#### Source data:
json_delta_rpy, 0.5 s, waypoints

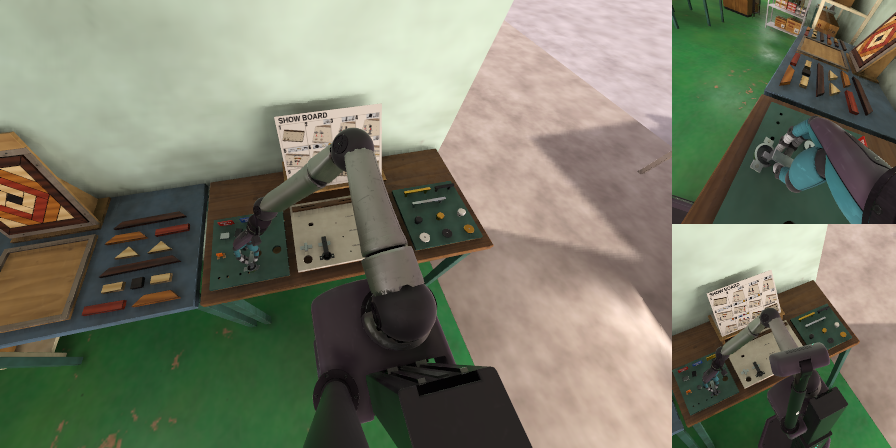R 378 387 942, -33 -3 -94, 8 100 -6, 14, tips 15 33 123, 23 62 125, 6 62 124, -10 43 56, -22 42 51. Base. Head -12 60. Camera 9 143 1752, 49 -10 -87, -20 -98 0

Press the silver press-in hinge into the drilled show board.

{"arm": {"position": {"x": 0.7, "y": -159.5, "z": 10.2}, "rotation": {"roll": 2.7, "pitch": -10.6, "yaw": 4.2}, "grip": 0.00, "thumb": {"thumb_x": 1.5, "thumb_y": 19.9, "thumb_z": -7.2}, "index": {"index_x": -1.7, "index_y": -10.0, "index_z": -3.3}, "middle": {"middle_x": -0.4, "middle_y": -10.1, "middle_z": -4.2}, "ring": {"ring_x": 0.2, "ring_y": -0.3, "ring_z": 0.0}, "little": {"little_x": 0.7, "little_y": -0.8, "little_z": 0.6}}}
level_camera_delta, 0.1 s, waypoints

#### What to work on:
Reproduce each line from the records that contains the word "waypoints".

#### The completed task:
json_delta_rpy, 0.5 s, waypoints
level_camera_delta, 0.1 s, waypoints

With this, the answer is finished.